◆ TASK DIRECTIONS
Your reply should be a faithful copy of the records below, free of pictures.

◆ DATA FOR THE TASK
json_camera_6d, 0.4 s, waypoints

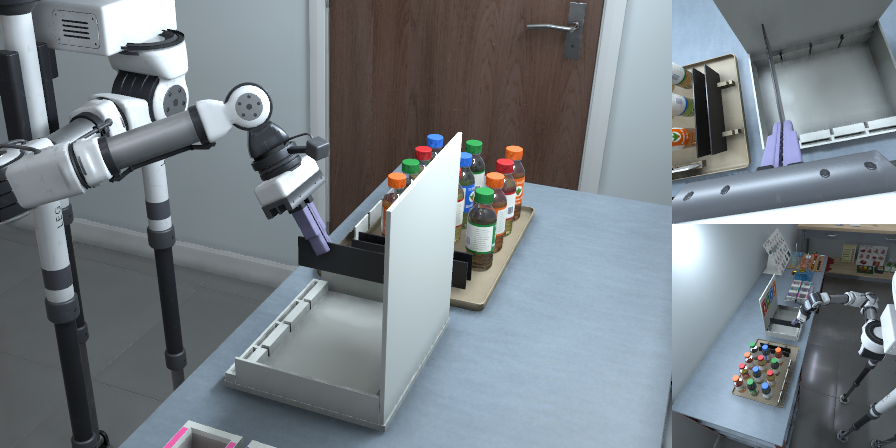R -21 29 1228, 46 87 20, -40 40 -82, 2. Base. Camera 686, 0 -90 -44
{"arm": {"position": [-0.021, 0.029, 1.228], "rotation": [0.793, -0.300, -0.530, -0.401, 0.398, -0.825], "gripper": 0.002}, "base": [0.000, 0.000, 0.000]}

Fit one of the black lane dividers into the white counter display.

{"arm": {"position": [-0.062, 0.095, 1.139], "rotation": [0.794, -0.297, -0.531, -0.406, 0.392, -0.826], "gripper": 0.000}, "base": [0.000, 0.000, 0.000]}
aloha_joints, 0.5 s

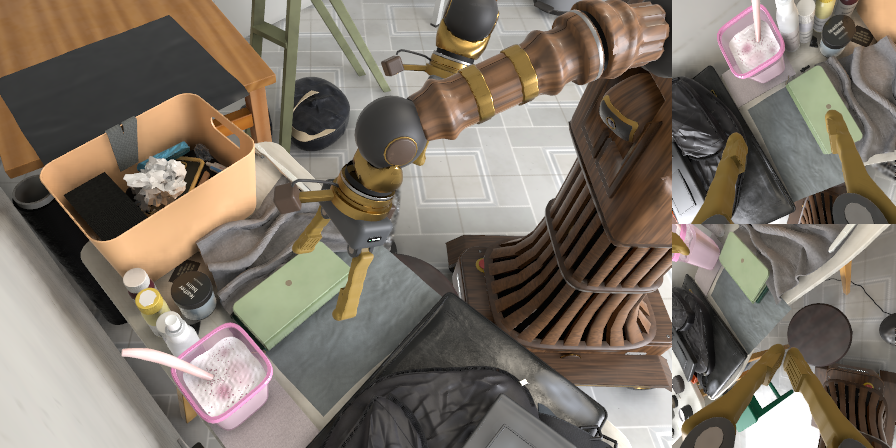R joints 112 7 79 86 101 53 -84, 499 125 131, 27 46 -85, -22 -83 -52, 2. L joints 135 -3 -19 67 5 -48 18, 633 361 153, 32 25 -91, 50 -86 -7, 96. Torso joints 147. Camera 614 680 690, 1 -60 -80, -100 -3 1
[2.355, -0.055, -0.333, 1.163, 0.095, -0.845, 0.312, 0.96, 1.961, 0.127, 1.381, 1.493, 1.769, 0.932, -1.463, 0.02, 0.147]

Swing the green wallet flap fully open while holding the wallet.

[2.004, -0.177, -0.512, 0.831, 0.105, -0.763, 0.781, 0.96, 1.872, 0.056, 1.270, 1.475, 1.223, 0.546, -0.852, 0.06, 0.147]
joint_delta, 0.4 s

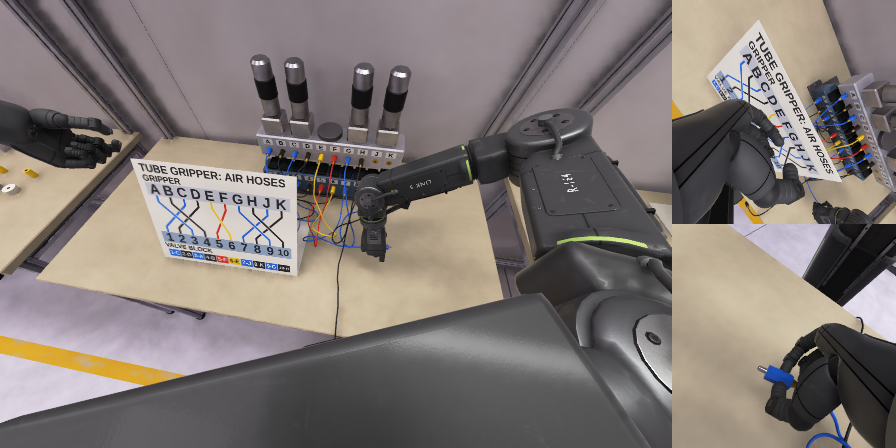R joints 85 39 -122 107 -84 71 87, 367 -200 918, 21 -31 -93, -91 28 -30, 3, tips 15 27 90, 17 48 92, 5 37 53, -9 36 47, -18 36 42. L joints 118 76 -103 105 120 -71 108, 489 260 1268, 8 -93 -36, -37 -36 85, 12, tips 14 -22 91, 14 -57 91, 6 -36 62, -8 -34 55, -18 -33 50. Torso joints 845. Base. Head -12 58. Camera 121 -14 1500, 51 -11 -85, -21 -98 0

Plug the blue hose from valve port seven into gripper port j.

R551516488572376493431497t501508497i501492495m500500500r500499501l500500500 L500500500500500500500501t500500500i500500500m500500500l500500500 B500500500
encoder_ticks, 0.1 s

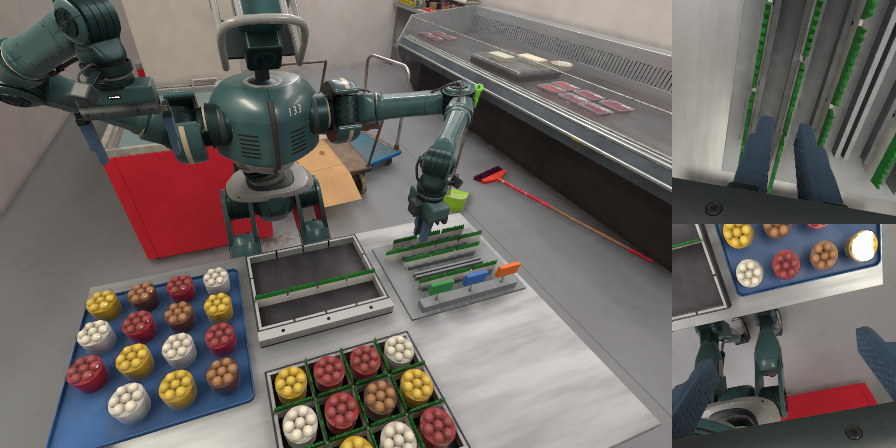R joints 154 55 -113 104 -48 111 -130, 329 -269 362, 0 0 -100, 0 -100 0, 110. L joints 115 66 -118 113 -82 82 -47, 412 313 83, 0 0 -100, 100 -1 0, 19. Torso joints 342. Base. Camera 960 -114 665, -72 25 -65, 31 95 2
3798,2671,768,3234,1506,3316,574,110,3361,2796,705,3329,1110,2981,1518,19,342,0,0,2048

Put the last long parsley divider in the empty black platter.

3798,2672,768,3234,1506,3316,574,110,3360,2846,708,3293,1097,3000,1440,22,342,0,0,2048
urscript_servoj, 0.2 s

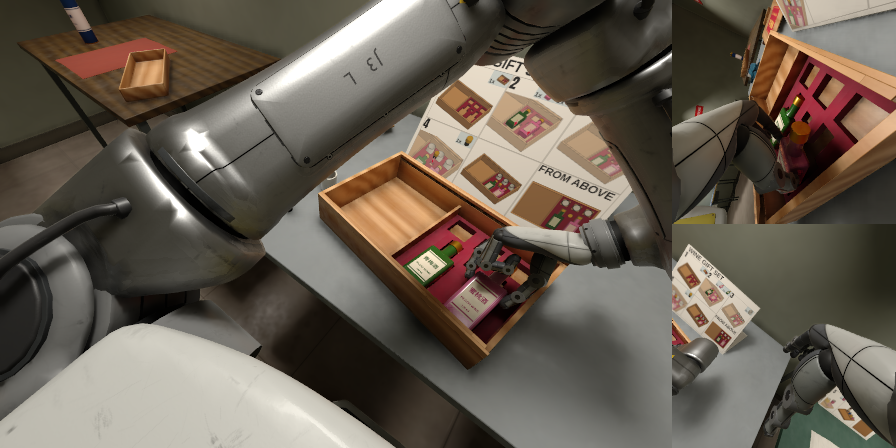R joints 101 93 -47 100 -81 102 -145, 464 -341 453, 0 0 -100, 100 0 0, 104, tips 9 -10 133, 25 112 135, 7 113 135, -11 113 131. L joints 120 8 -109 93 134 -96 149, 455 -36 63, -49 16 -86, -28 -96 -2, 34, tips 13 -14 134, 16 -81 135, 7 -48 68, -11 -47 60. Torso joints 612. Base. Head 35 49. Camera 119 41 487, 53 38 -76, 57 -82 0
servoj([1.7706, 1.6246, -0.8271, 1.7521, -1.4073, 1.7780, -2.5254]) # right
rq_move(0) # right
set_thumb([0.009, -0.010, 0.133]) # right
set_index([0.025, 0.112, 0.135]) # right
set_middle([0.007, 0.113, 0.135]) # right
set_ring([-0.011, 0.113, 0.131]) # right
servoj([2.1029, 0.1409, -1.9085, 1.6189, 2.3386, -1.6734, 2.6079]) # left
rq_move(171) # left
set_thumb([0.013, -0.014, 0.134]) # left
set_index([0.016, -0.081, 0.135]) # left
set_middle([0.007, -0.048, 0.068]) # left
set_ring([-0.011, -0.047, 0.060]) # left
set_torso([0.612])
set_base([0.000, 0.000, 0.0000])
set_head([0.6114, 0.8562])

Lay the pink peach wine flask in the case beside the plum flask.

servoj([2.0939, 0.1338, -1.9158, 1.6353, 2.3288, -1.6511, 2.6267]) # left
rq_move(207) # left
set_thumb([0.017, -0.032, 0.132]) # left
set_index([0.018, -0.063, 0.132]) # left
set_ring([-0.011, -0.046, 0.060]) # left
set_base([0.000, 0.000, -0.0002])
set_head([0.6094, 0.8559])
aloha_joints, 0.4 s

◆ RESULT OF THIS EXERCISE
json_camera_6d, 0.4 s, waypoints

R -21 29 1228, 46 87 20, -40 40 -82, 2. Base. Camera 686, 0 -90 -44
{"arm": {"position": [-0.021, 0.029, 1.228], "rotation": [0.793, -0.300, -0.530, -0.401, 0.398, -0.825], "gripper": 0.002}, "base": [0.000, 0.000, 0.000]}

Fit one of the black lane dividers into the white counter display.

{"arm": {"position": [-0.062, 0.095, 1.139], "rotation": [0.794, -0.297, -0.531, -0.406, 0.392, -0.826], "gripper": 0.000}, "base": [0.000, 0.000, 0.000]}
aloha_joints, 0.5 s

R joints 112 7 79 86 101 53 -84, 499 125 131, 27 46 -85, -22 -83 -52, 2. L joints 135 -3 -19 67 5 -48 18, 633 361 153, 32 25 -91, 50 -86 -7, 96. Torso joints 147. Camera 614 680 690, 1 -60 -80, -100 -3 1
[2.355, -0.055, -0.333, 1.163, 0.095, -0.845, 0.312, 0.96, 1.961, 0.127, 1.381, 1.493, 1.769, 0.932, -1.463, 0.02, 0.147]

Swing the green wallet flap fully open while holding the wallet.

[2.004, -0.177, -0.512, 0.831, 0.105, -0.763, 0.781, 0.96, 1.872, 0.056, 1.270, 1.475, 1.223, 0.546, -0.852, 0.06, 0.147]
joint_delta, 0.4 s

R joints 85 39 -122 107 -84 71 87, 367 -200 918, 21 -31 -93, -91 28 -30, 3, tips 15 27 90, 17 48 92, 5 37 53, -9 36 47, -18 36 42. L joints 118 76 -103 105 120 -71 108, 489 260 1268, 8 -93 -36, -37 -36 85, 12, tips 14 -22 91, 14 -57 91, 6 -36 62, -8 -34 55, -18 -33 50. Torso joints 845. Base. Head -12 58. Camera 121 -14 1500, 51 -11 -85, -21 -98 0

Plug the blue hose from valve port seven into gripper port j.

R551516488572376493431497t501508497i501492495m500500500r500499501l500500500 L500500500500500500500501t500500500i500500500m500500500l500500500 B500500500
encoder_ticks, 0.1 s

R joints 154 55 -113 104 -48 111 -130, 329 -269 362, 0 0 -100, 0 -100 0, 110. L joints 115 66 -118 113 -82 82 -47, 412 313 83, 0 0 -100, 100 -1 0, 19. Torso joints 342. Base. Camera 960 -114 665, -72 25 -65, 31 95 2
3798,2671,768,3234,1506,3316,574,110,3361,2796,705,3329,1110,2981,1518,19,342,0,0,2048

Put the last long parsley divider in the empty black platter.

3798,2672,768,3234,1506,3316,574,110,3360,2846,708,3293,1097,3000,1440,22,342,0,0,2048
urscript_servoj, 0.2 s

R joints 101 93 -47 100 -81 102 -145, 464 -341 453, 0 0 -100, 100 0 0, 104, tips 9 -10 133, 25 112 135, 7 113 135, -11 113 131. L joints 120 8 -109 93 134 -96 149, 455 -36 63, -49 16 -86, -28 -96 -2, 34, tips 13 -14 134, 16 -81 135, 7 -48 68, -11 -47 60. Torso joints 612. Base. Head 35 49. Camera 119 41 487, 53 38 -76, 57 -82 0
servoj([1.7706, 1.6246, -0.8271, 1.7521, -1.4073, 1.7780, -2.5254]) # right
rq_move(0) # right
set_thumb([0.009, -0.010, 0.133]) # right
set_index([0.025, 0.112, 0.135]) # right
set_middle([0.007, 0.113, 0.135]) # right
set_ring([-0.011, 0.113, 0.131]) # right
servoj([2.1029, 0.1409, -1.9085, 1.6189, 2.3386, -1.6734, 2.6079]) # left
rq_move(171) # left
set_thumb([0.013, -0.014, 0.134]) # left
set_index([0.016, -0.081, 0.135]) # left
set_middle([0.007, -0.048, 0.068]) # left
set_ring([-0.011, -0.047, 0.060]) # left
set_torso([0.612])
set_base([0.000, 0.000, 0.0000])
set_head([0.6114, 0.8562])

Lay the pink peach wine flask in the case beside the plum flask.

servoj([2.0939, 0.1338, -1.9158, 1.6353, 2.3288, -1.6511, 2.6267]) # left
rq_move(207) # left
set_thumb([0.017, -0.032, 0.132]) # left
set_index([0.018, -0.063, 0.132]) # left
set_ring([-0.011, -0.046, 0.060]) # left
set_base([0.000, 0.000, -0.0002])
set_head([0.6094, 0.8559])
aloha_joints, 0.4 s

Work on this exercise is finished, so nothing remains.